Labelling change would put animal welfare at the heart of purchase, campaigners urge

By Katy Askew contact

- Last updated on GMT

 Should labelling indicate method of farming? ©iStock/Droits d'auteur  PatrickPoendl
Should labelling indicate method of farming? ©iStock/Droits d'auteur PatrickPoendl
UK animal rights campaigners are calling on the government to introduce a compulsory labelling system for meat and dairy products that would show how animals were farmed and reared.

Compassion in World Farming has launched a petition urging an update to the legislation governing food labelling in the country.

‘Left in the dark’

Compassion in World Farming stressed that there are currently no labelling laws to show the conditions under which animals reared for meat and dairy were farmed. The group insisted this means shoppers are “left in the dark”​ when it comes to the animal products they purchase.

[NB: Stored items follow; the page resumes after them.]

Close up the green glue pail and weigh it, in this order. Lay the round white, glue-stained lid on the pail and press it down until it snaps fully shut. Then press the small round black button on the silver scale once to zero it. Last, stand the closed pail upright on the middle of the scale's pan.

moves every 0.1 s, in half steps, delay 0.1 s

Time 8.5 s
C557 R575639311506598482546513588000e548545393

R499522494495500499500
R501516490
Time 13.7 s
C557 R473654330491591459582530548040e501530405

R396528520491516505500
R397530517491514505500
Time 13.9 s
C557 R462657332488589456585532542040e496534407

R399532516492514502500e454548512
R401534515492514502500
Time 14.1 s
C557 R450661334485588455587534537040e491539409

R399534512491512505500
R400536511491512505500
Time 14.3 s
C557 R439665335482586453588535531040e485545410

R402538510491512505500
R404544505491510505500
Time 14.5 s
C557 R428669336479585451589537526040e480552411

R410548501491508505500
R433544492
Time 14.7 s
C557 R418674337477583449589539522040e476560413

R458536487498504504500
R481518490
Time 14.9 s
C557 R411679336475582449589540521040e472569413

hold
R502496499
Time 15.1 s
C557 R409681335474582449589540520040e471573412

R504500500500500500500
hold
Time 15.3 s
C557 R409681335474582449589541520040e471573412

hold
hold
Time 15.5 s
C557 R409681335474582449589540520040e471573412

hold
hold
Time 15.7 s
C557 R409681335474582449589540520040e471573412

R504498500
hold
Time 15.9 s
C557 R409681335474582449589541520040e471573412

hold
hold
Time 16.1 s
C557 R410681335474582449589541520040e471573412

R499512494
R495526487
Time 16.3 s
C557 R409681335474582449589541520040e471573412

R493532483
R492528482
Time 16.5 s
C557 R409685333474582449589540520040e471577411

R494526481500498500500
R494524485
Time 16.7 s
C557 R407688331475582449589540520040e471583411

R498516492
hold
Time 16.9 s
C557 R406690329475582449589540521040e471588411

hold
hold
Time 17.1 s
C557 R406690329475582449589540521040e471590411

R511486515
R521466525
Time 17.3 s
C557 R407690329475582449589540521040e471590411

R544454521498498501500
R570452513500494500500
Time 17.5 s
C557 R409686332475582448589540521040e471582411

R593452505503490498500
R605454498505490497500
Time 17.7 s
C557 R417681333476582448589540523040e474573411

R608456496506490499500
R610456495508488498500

In particular, Compassion in World Farming argued labels on intensively reared products often display “misleading”​ images of “rolling landscapes and happy animals​” or phrases such as “farm fresh​” and “natural​”, which lack clear definitions.

“This suggests that these animals have been farmed outdoors, when in reality they are crammed into barren cages, kept indoors all their lives, or kept in such close confinement, that they are unable to express their natural behaviours,”​ the organisation suggested.

“The truth about intensively farmed meat and dairy products isn’t advertised on food labels because it’s extremely hard to swallow,​” explained director of campaigns, Emma Slawinski.

“More than 70% of the animals raised in the UK each year are factory farmed but these inhumane farming practices are hidden behind closed doors, out of public view. The truth about factory farming isn’t advertised on food labels because it’s an unsavoury one.”

Demand for high welfare products

Compassion in World Farming insisted that what it believes are “misleading”​ labelling practices undermine farmers who operate higher welfare standards.

The group pointed to the existing egg labelling scheme as an “excellent example”​ of how “effective and honest labelling​” can re-shape the market.

Since it was introduced in 2004, the proportion of hens in cage-free systems has more than doubled.

“We need a clear labelling law, like that which currently exists for eggs, extended to all meat and dairy products,”​ Slawinski continued. “This would allow animal welfare to be part of consumers’ shopping decisions.”

Warning on 'confusing oversimplification' 

Responding to the petition, the National Farmers Union (NFU) warned that any move to "pitch one system against another"​ could oversimplify the issue and, ultimately, confuse consumers. 

NFU chief food chain adviser Ruth Edge told FoodNavigator that the organisation has "consistently called for clear unambiguous labelling"​ to "enable shoppers to make informed purchasing decisions"​.

However, Edge continued: "We believe labelling which segregates each method of production runs the risk of over-simplifying the complex issue of animal welfare and causing confusion for shoppers. Animal husbandry – how animals are cared for – within each production system needs to be considered. Labelling should not be pitching one system against another.”